Donald Trump's nominee for governor in Pennsylvania compared the Jan. 6 attack to the 1933 Reichstag fire.
There was a man at the U.S. Capitol.
The House has subpoenaed Mastriano. According to receipts his campaign's lawyer acknowledged giving to the committee, he organized buses to D.C. that day.
His primary election victory last month has led to a renewed look at his role on January 6, when he was in the back of a crowd that broke a police barricade.
Increased attention is being given to his comments about January 6.
Mastriano was live-streamed on Facebook as he was interviewed by Ben Stein.

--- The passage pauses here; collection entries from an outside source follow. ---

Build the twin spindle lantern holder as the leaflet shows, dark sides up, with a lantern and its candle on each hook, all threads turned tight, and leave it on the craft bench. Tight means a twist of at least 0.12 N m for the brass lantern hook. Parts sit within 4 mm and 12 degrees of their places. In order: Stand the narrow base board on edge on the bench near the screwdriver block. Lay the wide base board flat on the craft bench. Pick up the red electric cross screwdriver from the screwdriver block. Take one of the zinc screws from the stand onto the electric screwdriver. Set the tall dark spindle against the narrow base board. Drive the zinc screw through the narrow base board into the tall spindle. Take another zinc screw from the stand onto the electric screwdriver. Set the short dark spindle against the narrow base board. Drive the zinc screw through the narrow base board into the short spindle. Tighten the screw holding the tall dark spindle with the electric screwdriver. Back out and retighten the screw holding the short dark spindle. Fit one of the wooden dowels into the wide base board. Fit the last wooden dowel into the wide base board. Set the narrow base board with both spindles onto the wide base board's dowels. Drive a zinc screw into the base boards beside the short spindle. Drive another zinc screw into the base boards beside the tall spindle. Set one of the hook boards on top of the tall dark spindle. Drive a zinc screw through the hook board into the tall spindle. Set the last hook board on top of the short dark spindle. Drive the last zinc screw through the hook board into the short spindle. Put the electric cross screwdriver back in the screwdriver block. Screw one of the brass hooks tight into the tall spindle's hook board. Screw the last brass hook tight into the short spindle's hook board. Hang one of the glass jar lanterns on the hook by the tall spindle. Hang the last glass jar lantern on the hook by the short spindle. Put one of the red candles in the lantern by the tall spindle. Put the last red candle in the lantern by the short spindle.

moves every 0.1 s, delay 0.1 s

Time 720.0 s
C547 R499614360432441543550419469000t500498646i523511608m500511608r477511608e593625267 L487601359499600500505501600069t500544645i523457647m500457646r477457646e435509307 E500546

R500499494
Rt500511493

Stein, a former Richard Nixon speech writer who hosted the 1990s gameshow "Win Ben Stein's Money" and played an economics teacher in the 1986 movie "Ferris Bueller's Day Off", called the January 6 attack "a ridiculously trivial thing."
Stein compared the country's current state to the 1933 fire on the Reichstag in Berlin that Hitler blamed on communists. Civil liberties were suspended by the Nazis because of the fire.
Stein said that the Nazis immediately imposed emergency measures. I think this is related to the January 6 non event.
Stein said the riot was a trivial thing.
He said that it was not a rebellion. It wasn't an effort to take over the government. It was a demonstration by a group of people who were frustrated by the impossibility of the vote having gone the Democrats' way.
Mastriano said he agreed with Stein's comparison of the Reichstag fire to the Jan 6 one.
"I agree with the political, with the historic analogy laid out there, so using something that was very suspicious in Berlin to advance their agenda." I see similarities.
Law enforcement had taken "extreme, heavy-handed measures" in response to the attack, according to Mastriano.
"It's heartbreaking to see how quickly our country is falling down, and that we have people being publicly arrested for show to send a message." McCarthy in the '50s looks like an amateur now that we're seeing it.
A member of the online sleuths Sedition Hunters, who have spent the past 17 months investigating the Jan. 6 attack and identifying hundreds of rioters to law enforcement, says they have found new photos of Mastriano on the Capitol grounds. The online sleuths have constructed timelines based on the videos, photos, press coverage and social media posts of the day and the window of the Capitol rotunda was smashed by rioters minutes later.
The FBI has used online sleuths to identify Capitol rioters months before their arrest.
NBC News looked at the videos and images used to create the timelines and compared them with the images identified by the sleuths. Mastriano is wearing the same scarf and hat and is in the same spot in the crowd. Mastriano has acknowledged that his wife was with him that day, and in the images he is accompanied by a woman who appears to be his wife. He has always been identified in previous pictures.
The images, shared with NBC News, appear to show Mastriano holding up his cellphone as rioters in the front of the mob face off with police. Reconstructed timelines and other videos show rioters breaching the police line within minutes, ripping away the rope line and rushing past officers up the stairs. The timelines and videos were reviewed by NBC News.
There is a video posted by "Stop the Steal" that appears to show a man taking a photo or video with his cellphone as rioters face off with police on the steps of the U.S. Capitol. The mobbroke through four layers of security at the Capitol building.
Mastriano's campaign didn't reply to NBC News' request for comment He said that he never stepped foot on the Capitol stairs and that he respected all police lines. According to NBC, one of his campaign aides was near the mob. He has insisted that he did not enter the Capitol that day.
The Democratic candidate for governor in Pennsylvania is Josh Shapiro.